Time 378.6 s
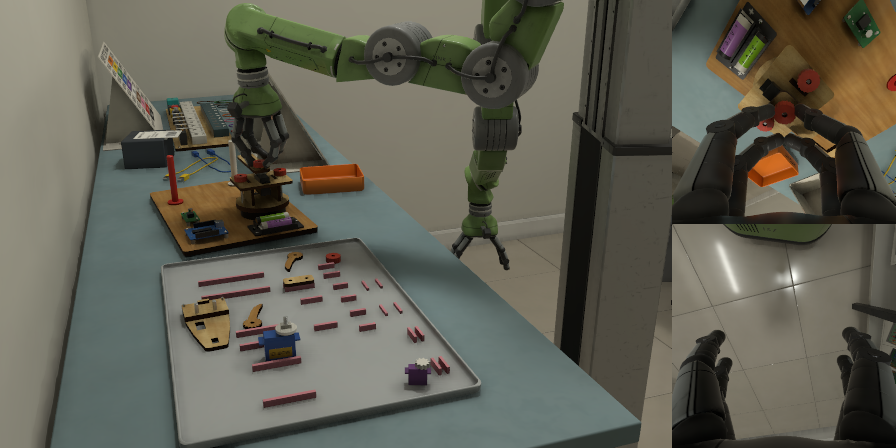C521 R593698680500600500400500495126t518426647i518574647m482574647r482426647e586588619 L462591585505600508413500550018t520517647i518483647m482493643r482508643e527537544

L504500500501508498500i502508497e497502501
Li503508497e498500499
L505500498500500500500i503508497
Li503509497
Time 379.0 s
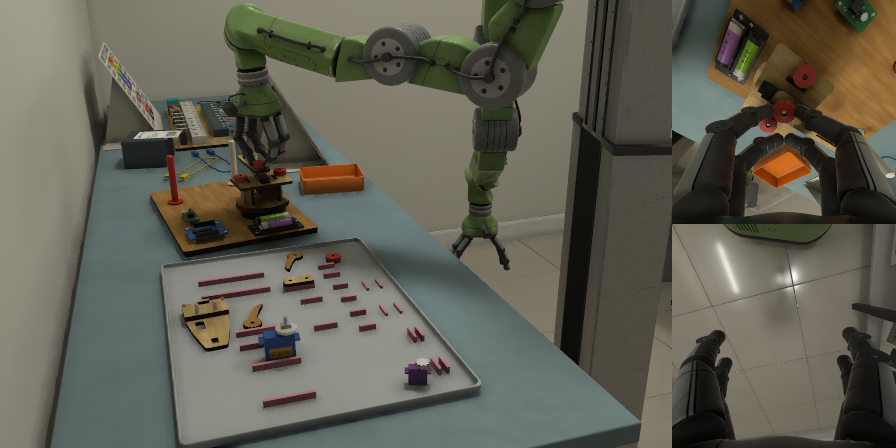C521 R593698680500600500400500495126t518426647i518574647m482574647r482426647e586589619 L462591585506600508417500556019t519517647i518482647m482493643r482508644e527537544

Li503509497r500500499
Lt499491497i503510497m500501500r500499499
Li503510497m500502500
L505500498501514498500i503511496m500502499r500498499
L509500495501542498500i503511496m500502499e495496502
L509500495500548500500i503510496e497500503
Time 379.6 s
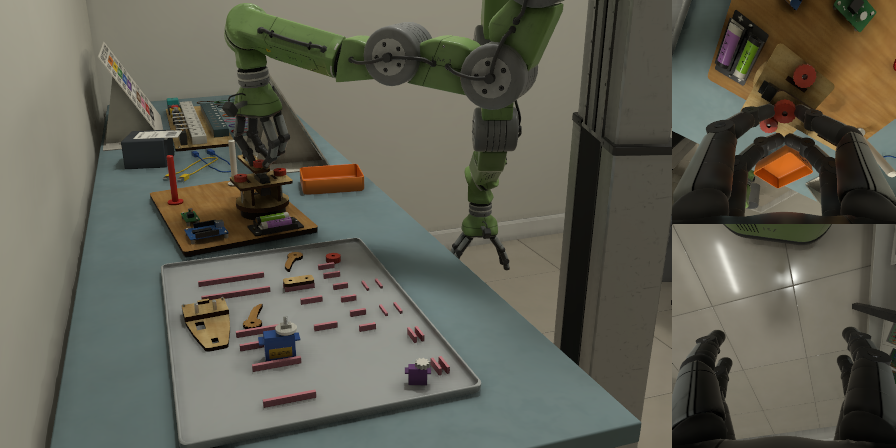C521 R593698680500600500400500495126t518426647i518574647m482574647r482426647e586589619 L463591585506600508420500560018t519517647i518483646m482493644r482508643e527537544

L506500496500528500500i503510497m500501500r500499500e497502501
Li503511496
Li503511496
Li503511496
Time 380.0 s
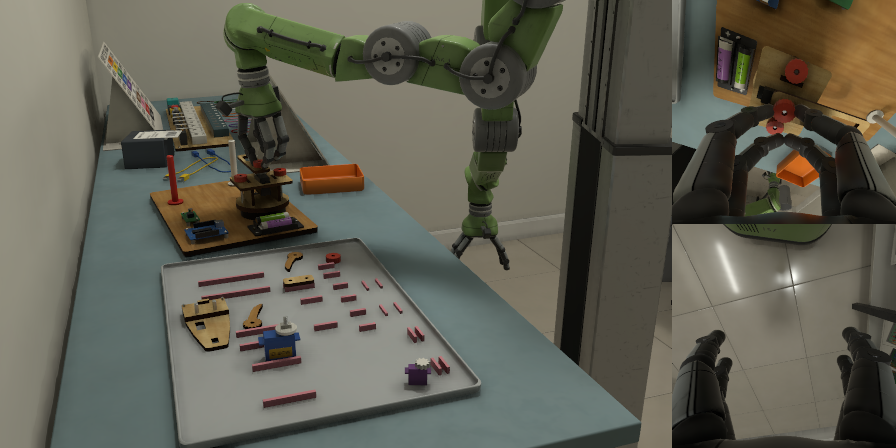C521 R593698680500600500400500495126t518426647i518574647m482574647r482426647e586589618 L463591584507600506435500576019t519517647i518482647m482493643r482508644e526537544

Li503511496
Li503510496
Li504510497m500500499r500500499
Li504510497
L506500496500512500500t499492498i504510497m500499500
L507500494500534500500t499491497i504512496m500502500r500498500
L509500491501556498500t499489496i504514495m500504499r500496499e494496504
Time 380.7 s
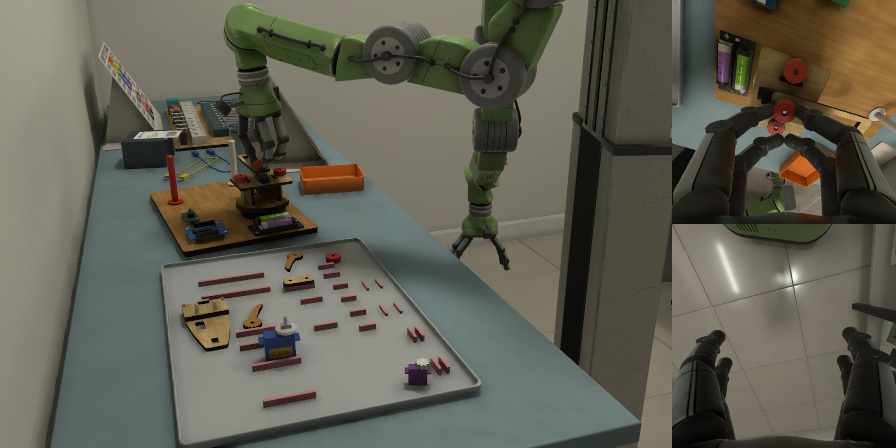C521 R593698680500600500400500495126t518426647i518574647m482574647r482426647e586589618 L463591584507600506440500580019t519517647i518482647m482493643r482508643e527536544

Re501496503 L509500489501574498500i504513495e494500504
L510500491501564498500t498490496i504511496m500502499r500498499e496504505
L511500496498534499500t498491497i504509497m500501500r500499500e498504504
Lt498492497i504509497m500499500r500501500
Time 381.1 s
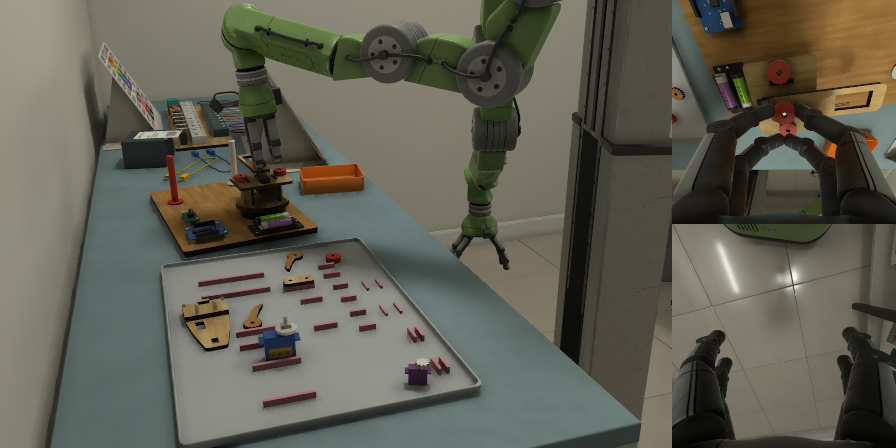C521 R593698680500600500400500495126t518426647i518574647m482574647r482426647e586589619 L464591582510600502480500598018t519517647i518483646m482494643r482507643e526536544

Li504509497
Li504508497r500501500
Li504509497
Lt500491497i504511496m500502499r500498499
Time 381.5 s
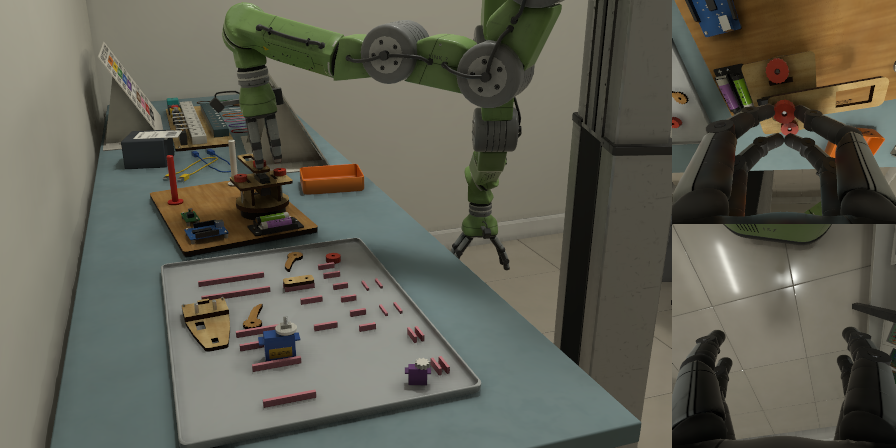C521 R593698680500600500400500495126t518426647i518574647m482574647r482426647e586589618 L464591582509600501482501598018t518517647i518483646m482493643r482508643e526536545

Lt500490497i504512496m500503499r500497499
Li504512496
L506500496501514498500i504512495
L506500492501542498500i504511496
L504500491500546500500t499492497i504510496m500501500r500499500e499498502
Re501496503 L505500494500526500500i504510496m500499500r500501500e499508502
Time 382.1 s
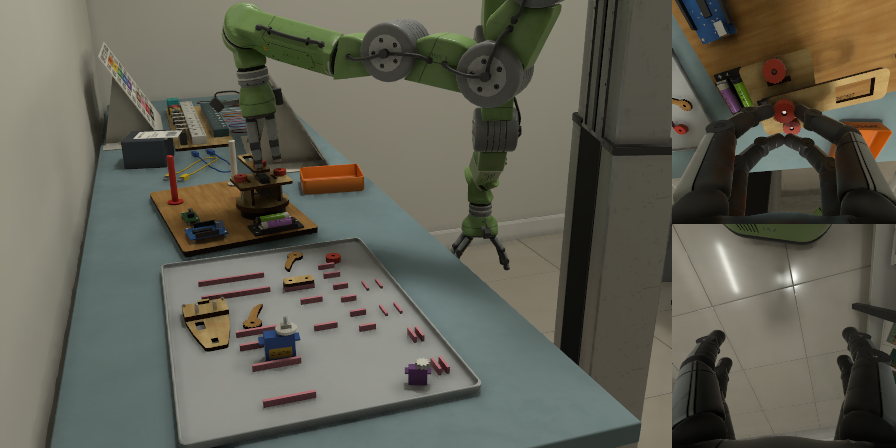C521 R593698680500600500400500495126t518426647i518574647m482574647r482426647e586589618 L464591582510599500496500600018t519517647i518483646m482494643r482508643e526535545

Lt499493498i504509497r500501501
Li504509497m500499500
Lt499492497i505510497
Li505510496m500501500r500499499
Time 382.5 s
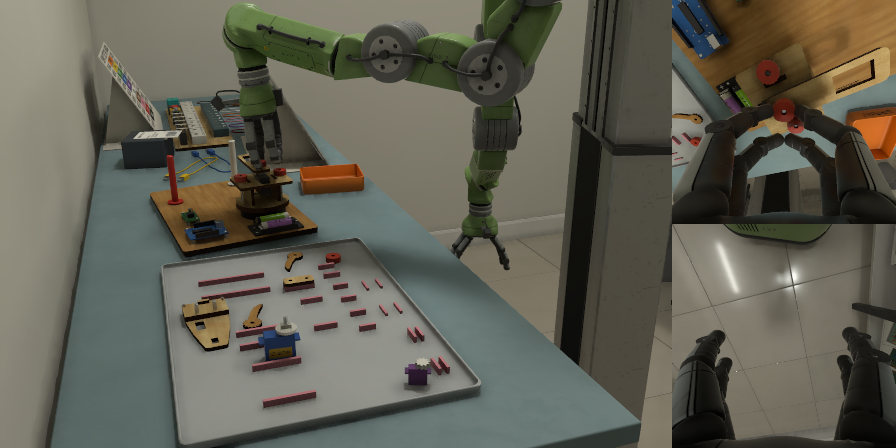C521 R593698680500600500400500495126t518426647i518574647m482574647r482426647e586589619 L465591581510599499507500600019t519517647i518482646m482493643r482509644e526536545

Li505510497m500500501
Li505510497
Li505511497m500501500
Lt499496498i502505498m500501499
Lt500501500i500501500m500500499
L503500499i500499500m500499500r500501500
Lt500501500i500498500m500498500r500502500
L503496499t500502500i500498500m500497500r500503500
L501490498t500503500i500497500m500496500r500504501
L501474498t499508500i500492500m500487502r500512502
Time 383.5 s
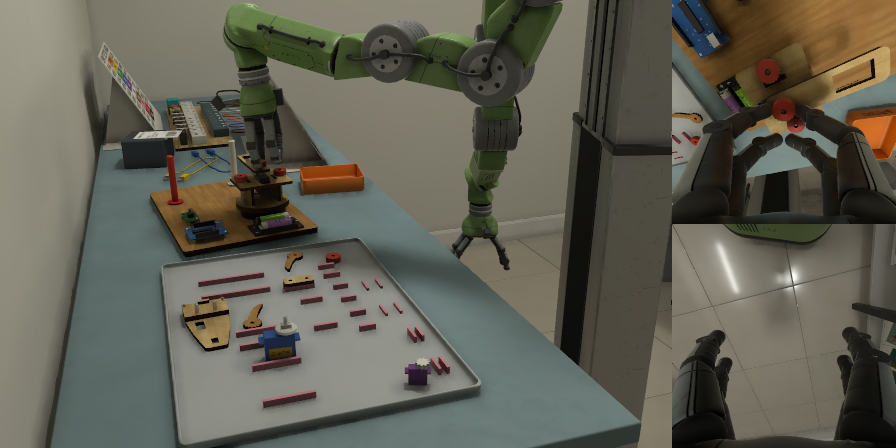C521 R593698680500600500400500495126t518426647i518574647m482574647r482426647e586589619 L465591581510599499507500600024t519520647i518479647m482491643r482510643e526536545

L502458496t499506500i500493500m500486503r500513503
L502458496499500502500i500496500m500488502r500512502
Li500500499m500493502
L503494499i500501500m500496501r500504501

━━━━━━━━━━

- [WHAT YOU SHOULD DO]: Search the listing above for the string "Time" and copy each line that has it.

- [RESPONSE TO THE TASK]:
Time 378.6 s
Time 379.0 s
Time 379.6 s
Time 380.0 s
Time 380.7 s
Time 381.1 s
Time 381.5 s
Time 382.1 s
Time 382.5 s
Time 383.5 s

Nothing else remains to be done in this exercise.